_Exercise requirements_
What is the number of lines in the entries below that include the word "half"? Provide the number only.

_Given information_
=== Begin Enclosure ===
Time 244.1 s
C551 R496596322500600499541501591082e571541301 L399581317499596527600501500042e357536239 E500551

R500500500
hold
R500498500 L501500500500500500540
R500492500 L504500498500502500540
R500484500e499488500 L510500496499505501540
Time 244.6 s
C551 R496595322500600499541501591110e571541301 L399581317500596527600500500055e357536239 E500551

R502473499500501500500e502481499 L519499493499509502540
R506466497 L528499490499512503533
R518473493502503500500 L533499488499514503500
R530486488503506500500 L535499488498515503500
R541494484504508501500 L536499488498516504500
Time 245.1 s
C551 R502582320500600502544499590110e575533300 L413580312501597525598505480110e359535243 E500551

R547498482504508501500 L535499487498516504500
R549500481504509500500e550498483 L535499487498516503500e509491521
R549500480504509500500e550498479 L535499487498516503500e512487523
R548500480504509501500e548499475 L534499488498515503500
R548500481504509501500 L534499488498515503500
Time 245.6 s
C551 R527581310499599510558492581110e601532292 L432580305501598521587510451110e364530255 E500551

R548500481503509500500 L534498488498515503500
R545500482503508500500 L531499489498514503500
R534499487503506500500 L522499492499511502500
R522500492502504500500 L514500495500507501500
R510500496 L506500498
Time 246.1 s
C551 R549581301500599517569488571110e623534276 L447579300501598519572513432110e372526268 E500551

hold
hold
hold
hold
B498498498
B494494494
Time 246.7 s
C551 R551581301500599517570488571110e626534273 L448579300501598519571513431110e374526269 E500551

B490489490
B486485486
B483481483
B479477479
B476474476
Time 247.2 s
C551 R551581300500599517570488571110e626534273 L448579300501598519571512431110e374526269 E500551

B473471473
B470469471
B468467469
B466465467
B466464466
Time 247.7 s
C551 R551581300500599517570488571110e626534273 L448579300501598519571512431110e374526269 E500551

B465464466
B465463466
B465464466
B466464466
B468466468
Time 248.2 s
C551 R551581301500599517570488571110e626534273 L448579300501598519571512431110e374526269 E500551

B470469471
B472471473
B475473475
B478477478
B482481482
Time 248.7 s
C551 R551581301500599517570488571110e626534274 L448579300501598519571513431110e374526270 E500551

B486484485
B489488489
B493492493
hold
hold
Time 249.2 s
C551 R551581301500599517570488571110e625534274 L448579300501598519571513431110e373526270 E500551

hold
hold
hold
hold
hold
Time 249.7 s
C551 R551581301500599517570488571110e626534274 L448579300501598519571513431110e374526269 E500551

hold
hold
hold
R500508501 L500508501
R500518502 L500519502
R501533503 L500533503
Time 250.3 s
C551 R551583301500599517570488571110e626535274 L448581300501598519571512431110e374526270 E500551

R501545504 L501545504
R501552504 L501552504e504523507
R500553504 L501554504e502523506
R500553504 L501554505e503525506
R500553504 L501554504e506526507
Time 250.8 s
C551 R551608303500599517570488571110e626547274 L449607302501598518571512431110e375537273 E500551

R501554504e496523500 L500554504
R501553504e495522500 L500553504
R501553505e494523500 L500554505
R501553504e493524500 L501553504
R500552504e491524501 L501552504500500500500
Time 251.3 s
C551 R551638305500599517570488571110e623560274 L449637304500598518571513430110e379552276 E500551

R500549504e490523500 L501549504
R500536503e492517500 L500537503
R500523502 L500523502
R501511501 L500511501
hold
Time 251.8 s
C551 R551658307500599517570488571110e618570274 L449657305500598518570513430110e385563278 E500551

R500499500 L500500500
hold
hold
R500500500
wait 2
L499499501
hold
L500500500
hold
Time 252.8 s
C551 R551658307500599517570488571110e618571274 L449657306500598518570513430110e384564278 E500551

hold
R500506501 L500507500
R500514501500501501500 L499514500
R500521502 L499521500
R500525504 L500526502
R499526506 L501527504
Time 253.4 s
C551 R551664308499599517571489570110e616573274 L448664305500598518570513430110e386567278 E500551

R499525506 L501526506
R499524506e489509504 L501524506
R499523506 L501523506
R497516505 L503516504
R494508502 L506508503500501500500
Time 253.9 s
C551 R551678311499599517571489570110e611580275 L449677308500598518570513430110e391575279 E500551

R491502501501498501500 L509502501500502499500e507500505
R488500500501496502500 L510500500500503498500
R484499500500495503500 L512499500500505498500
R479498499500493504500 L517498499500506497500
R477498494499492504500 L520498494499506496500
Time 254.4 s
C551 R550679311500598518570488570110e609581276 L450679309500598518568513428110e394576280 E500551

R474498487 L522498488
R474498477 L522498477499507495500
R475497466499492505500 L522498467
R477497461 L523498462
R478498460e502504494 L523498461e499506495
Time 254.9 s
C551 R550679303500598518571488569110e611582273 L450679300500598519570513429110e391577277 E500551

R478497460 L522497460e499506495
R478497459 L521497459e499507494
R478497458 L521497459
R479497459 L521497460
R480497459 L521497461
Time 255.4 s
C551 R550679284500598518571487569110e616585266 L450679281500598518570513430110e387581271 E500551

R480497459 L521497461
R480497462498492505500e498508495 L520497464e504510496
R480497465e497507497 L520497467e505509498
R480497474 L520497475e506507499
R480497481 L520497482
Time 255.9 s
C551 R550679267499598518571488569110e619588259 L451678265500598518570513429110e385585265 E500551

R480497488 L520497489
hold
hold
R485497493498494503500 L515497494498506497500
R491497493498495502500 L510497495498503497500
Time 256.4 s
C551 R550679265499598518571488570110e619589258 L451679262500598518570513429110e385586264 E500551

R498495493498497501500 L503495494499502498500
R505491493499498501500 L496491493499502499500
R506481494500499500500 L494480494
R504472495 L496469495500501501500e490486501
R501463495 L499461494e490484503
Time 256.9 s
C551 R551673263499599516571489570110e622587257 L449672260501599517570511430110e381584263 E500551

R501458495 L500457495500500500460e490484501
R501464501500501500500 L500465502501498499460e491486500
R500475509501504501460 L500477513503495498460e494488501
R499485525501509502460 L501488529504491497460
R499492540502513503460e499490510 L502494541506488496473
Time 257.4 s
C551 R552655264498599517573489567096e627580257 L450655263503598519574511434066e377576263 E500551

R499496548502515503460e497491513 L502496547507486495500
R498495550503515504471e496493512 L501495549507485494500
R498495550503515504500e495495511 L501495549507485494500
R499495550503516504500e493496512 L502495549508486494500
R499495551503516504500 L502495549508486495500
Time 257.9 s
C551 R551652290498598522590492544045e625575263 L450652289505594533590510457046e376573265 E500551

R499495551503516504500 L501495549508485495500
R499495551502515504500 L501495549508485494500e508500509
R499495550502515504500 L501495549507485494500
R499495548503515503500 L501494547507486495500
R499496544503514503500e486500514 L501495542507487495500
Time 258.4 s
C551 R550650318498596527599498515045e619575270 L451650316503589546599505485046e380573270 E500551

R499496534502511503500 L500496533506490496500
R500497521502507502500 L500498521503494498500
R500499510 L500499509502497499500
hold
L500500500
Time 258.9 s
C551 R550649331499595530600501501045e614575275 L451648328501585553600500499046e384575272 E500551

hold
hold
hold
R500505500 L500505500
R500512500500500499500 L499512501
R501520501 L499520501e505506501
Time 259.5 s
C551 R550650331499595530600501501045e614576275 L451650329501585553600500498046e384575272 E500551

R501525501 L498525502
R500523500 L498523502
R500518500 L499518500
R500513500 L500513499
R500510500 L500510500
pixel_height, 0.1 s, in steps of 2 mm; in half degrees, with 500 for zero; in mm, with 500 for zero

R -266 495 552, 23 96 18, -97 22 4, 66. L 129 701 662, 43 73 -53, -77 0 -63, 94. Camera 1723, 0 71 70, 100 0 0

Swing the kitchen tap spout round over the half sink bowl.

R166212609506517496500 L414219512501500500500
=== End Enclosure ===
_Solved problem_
2